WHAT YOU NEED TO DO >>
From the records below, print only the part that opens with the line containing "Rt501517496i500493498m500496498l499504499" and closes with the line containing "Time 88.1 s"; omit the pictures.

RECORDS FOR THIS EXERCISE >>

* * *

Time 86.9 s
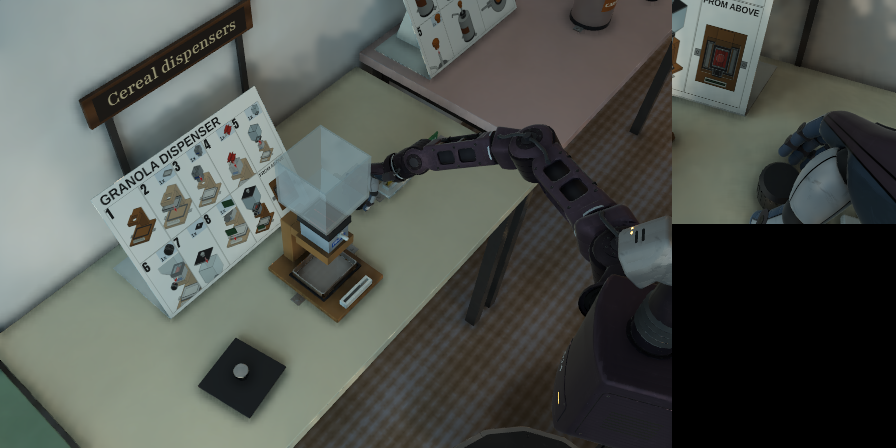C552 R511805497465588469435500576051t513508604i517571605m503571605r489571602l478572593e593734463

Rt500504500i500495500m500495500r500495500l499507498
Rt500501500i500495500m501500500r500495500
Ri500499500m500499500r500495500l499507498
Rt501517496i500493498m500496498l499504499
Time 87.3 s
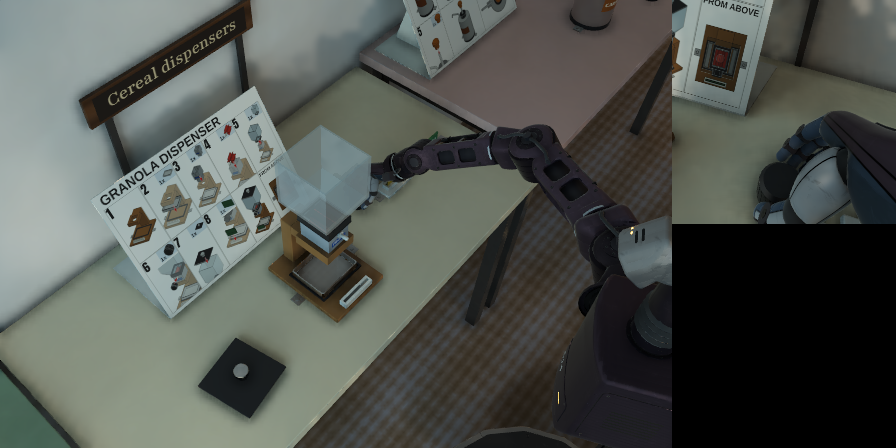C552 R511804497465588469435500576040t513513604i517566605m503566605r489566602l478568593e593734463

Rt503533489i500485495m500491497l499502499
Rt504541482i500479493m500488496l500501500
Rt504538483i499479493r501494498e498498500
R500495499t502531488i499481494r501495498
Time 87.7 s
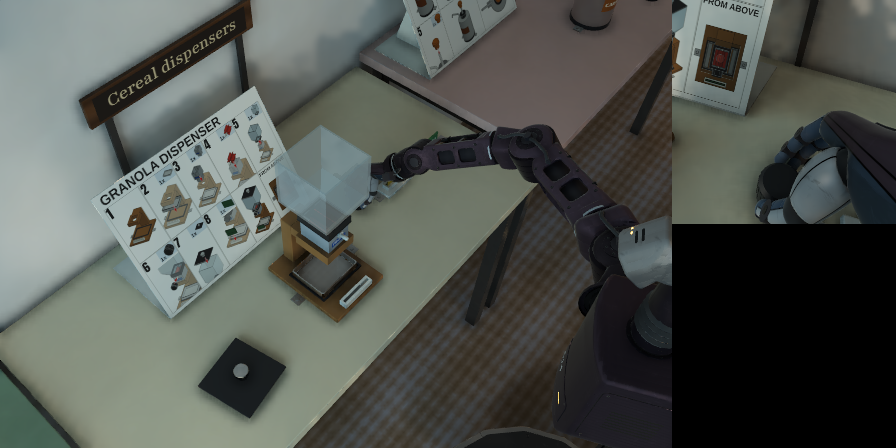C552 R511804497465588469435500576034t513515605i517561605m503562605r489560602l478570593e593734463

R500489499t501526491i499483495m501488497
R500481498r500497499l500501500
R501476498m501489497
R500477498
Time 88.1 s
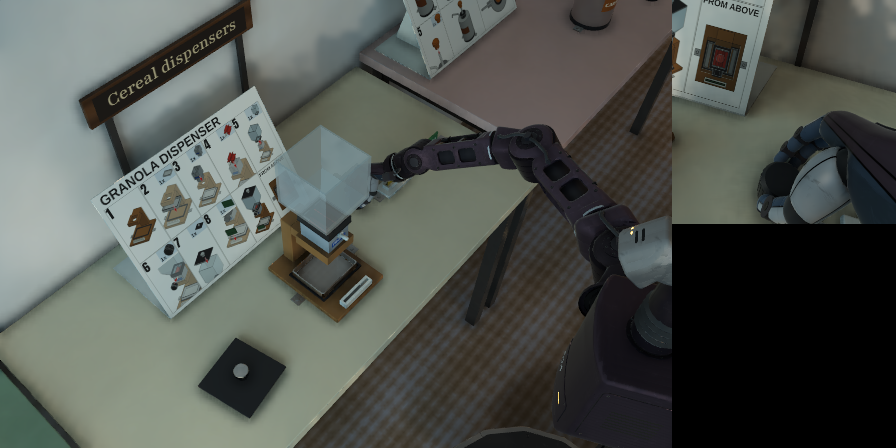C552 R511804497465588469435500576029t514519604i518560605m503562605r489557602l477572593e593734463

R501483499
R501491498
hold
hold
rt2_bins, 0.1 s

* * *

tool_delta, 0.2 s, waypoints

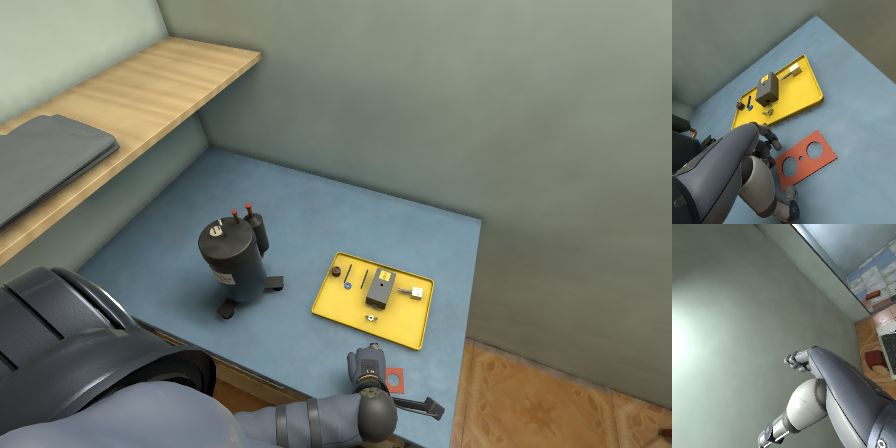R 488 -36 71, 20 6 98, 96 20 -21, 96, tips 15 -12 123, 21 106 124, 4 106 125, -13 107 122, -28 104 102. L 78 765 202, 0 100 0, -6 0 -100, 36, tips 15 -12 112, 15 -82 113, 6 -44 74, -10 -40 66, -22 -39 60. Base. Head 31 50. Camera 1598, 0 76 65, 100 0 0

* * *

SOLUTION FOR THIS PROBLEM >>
Rt501517496i500493498m500496498l499504499
Time 87.3 s
C552 R511804497465588469435500576040t513513604i517566605m503566605r489566602l478568593e593734463

Rt503533489i500485495m500491497l499502499
Rt504541482i500479493m500488496l500501500
Rt504538483i499479493r501494498e498498500
R500495499t502531488i499481494r501495498
Time 87.7 s
C552 R511804497465588469435500576034t513515605i517561605m503562605r489560602l478570593e593734463

R500489499t501526491i499483495m501488497
R500481498r500497499l500501500
R501476498m501489497
R500477498
Time 88.1 s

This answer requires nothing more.